This paper presents a framework for integrating local object detection with 3D scene understanding by modeling the interdependence of objects, surface orientations, and camera viewpoint. The key idea is to analyze objects in the 3D world rather than the 2D image plane, allowing for more accurate estimation of object scale and location. The framework allows for the integration of various object detectors and can be extended to include other aspects of image understanding. The approach uses probabilistic estimates of 3D geometry to refine geometry and object hypotheses, enabling a more coherent and accurate scene interpretation.
The paper discusses the challenges of object detection in complex scenes, where local detectors often fail to account for contextual information. By incorporating 3D scene geometry and camera viewpoint, the framework improves object detection by considering the relationships between objects, surfaces, and the camera. The model uses a probabilistic approach to estimate the viewpoint, object identities, and surface geometry from an image, allowing for more accurate and reliable object detection.
The framework is evaluated on a challenging outdoor image dataset, demonstrating significant improvements in object detection when contextual information is considered. The results show that integrating 3D scene understanding with local object detection leads to better performance, particularly in detecting objects that are small or partially occluded. The paper also presents a method for estimating camera viewpoint from image data, which further improves object detection accuracy.

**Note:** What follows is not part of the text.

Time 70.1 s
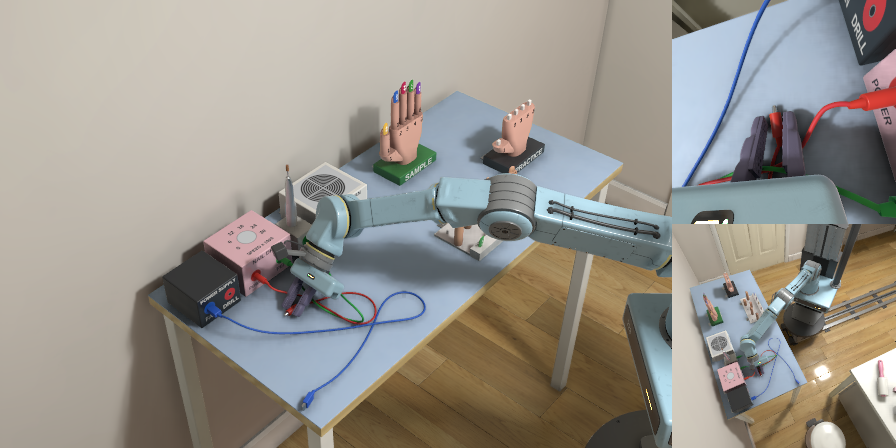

The approach is validated through experiments that show how incorporating 3D scene geometry and camera viewpoint enhances object detection. The results indicate that the framework outperforms traditional methods by providing more accurate and reliable estimates of object positions and sizes. The paper concludes that integrating 3D scene understanding with local object detection is essential for achieving robust and accurate image understanding.This paper presents a framework for integrating local object detection with 3D scene understanding by modeling the interdependence of objects, surface orientations, and camera viewpoint. The key idea is to analyze objects in the 3D world rather than the 2D image plane, allowing for more accurate estimation of object scale and location. The framework allows for the integration of various object detectors and can be extended to include other aspects of image understanding. The approach uses probabilistic estimates of 3D geometry to refine geometry and object hypotheses, enabling a more coherent and accurate scene interpretation.
The paper discusses the challenges of object detection in complex scenes, where local detectors often fail to account for contextual information. By incorporating 3D scene geometry and camera viewpoint, the framework improves object detection by considering the relationships between objects, surfaces, and the camera. The model uses a probabilistic approach to estimate the viewpoint, object identities, and surface geometry from an image, allowing for more accurate and reliable object detection.
The framework is evaluated on a challenging outdoor image dataset, demonstrating significant improvements in object detection when contextual information is considered. The results show that integrating 3D scene understanding with local object detection leads to better performance, particularly in detecting objects that are small or partially occluded. The paper also presents a method for estimating camera viewpoint from image data, which further improves object detection accuracy.
The approach is validated through experiments that show how incorporating 3D scene geometry and camera viewpoint enhances object detection. The results indicate that the framework outperforms traditional methods by providing more accurate and reliable estimates of object positions and sizes. The paper concludes that integrating 3D scene understanding with local object detection is essential for achieving robust and accurate image understanding.